Entry
Translating regsub.splitx() to re.split()
Jul 5th, 2000 09:59
Nathan Wallace, unknown unknown, Hans Nowak, Snippet 22, Tim Peters
"""
Packages: text.regular_expressions
"""
"""
> I have been using
>
> regsub.splitx('AbbbC', r'\([a-z]\)\1*')
>
> to split something like 'AbbbC' into ['A', 'bbb', 'C'].
>
> How do I translate it into re.split()?
With great difficulty <wink>. Interesting problem!
> I tried
>
> re.split(r'([a-z])+', 'AbbbC') -> ['A', 'b', 'C']
> re.split(r'(([a-z])+)', 'AbbbC') -> ['A', 'bbb', 'b', 'C']
> re.split(r'([a-z])\1*', 'AbbbC') -> ['A', 'b', 'C']
Those are all functioning as documented. Could be the closest
straightforward way you can get is a working <wink> variant of the first
two:
"""
import re
print re.split(r'([a-z]+)', 'AbbbC') # ['A', 'bbb', 'C']
"""
> re.split(r'(([a-z])\1*)', 'AbbbC') -> it hangs
Note that \1 is *inside* group #1: this is an illegal regexp. The regexp
compiler should have caught that & complained instead of hanging. It's
not unique to split; the simpler
print re.match(r'((a)\1*)', 'aaa')
also hangs, and the simpler-still
print re.match(r'(a\1*)', 'aaa')
at least yields an internal runtime error:
pcre.error: ('Regex execution error', -2)

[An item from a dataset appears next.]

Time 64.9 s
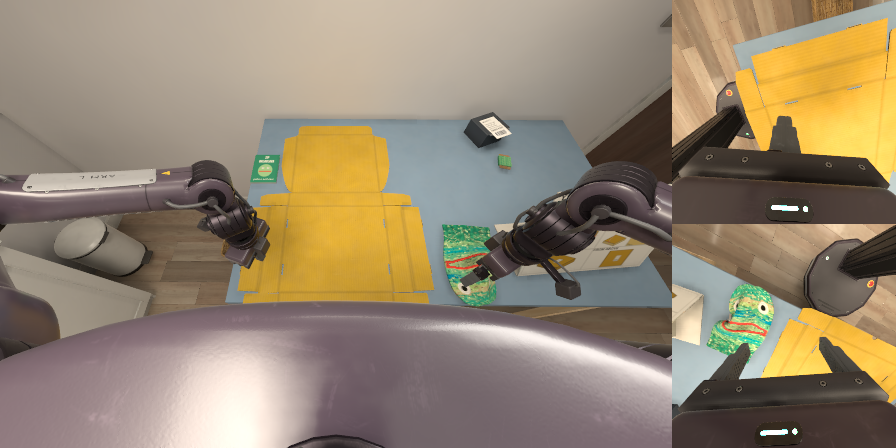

Rewriting as a legal regexp doesn't solve the original problem, though:
re.split(r'(([a-z])\2*)', 'AbbbC') -> ['A', 'bbb', 'b', 'C']
What you would *like* to do now is suppress the output from group #2, by
making it a non-capturing group, e.g.:
r'((?:[a-z])\2*)'
But making it non-capturing also prevents a subsequent back-reference from
getting at it, so that doesn't work either.
Three workarounds:
1) Post-process the results to weed out the group #2 output:
results = re.split(r"(([a-z])\2*)", string)
# remove every third result
bad_indices = range(2, len(results), 3)
bad_indices.reverse()
for i in bad_indices:
del results[i]
2) Get the source for RegexObject.split (from lib/re.py), and modify it to
your liking (it's just a Python loop that calls search repeatedly and
appends partial results to a list as it goes along).
3) Use brute force to avoid backreferences:
# build (a+|b+|...|z+)
import string
pat = string.join(string.lowercase, "+|")
pat = "(" + pat + "+)"
print re.split(pat, 'AbbbC')
regularly y'rs - tim
"""